A partir da análise dos jornais, podemos perceber uma articulação no imaginário que se aproxima ao regime presentista proposto por Hartog. Ao longo dos anos da reforma de preparação para a Copa do Mundo FIFA 2014, os jornais detalharam diariamente aspectos de como o novo estádio seria após a abertura. As descrições, em grande medida, apontavam para um velho estádio que havia fechado as portas para dar lugar a uma arena moderna com grandes características de um não-lugar. A arena reforçaria a ideia de um espetáculo que precisa ser apreciado individualmente, se tornando um espaço de consumo, rompendo com as tradições de torcida coletiva.

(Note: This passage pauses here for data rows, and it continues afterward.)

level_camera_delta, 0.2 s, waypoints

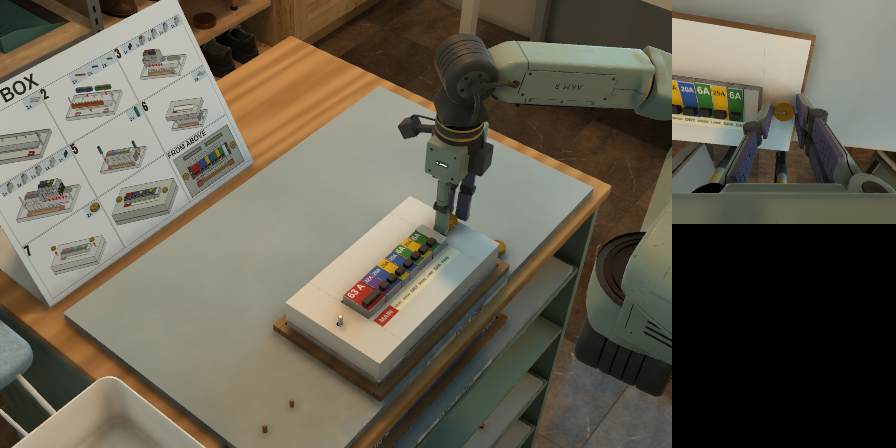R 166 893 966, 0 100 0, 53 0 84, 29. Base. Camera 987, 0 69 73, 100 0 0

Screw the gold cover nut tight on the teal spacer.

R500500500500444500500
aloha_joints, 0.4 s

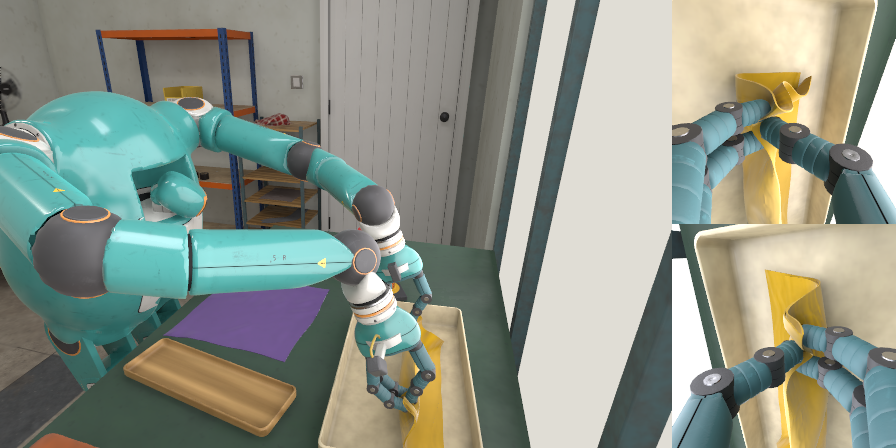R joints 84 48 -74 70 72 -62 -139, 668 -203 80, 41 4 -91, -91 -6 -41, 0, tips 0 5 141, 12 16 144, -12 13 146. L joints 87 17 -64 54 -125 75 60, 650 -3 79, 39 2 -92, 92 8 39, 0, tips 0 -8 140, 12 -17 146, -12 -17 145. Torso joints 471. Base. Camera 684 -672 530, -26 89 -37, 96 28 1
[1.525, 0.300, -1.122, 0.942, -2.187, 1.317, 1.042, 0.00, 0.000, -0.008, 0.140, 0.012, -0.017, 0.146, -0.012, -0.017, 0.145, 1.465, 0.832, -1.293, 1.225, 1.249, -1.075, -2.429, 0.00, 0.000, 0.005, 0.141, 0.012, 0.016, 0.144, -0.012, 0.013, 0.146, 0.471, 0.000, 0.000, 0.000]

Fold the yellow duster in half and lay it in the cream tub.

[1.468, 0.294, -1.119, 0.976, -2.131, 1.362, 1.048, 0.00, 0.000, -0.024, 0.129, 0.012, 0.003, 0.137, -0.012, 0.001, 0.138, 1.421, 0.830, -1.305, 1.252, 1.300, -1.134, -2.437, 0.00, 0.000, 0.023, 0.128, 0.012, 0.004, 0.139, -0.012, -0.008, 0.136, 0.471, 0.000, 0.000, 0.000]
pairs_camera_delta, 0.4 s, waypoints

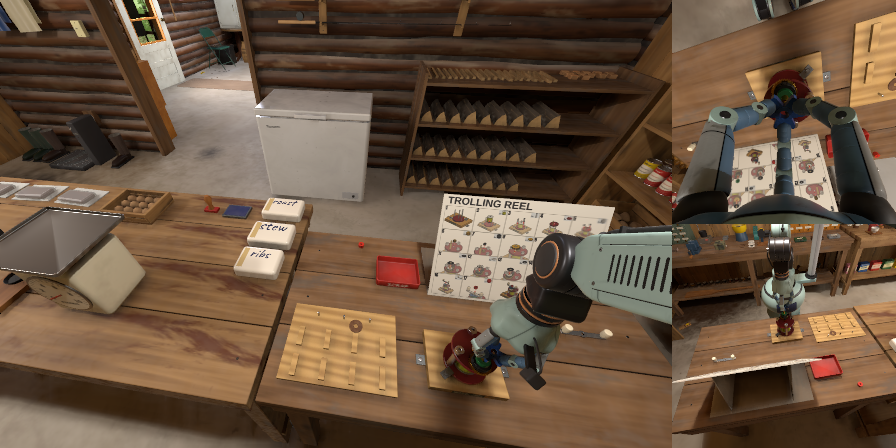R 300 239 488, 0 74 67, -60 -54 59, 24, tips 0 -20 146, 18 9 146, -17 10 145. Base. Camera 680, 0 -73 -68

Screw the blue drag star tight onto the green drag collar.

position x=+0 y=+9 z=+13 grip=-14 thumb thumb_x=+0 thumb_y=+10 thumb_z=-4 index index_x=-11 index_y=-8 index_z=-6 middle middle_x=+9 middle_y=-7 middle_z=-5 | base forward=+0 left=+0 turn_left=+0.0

Dessa forma, percebe-se que o Mineirão, no imaginário dos jornais, está, em grande medida, ligado ao regime de historicidade presentista, pois sua nova configuração preza pelo ganho imediato em cima de um bem público. Tal perspectiva não é necessariamente boa ou ruim, pois é preciso ser sustentável para continuar funcionando, a questão aqui é perceber quais são os significados das ações no contexto estudado. Entretanto, o Mineirão é uma arquitetura com mais de 50 anos de idade. Várias formas de apropriação ocorreram ao longo do tempo. Apropriações que se chocaram com o Novo Mineirão, aberto em 2013. Nesse sentido, uma pesquisa oral com torcedores, que frequentavam o estádio antes da reforma e não vão mais, ou torcedores que iam e continuam indo, ou torcedores que só conhecem o novo Mineirão, poderia render um rico estudo sobre como o estádio é percebido.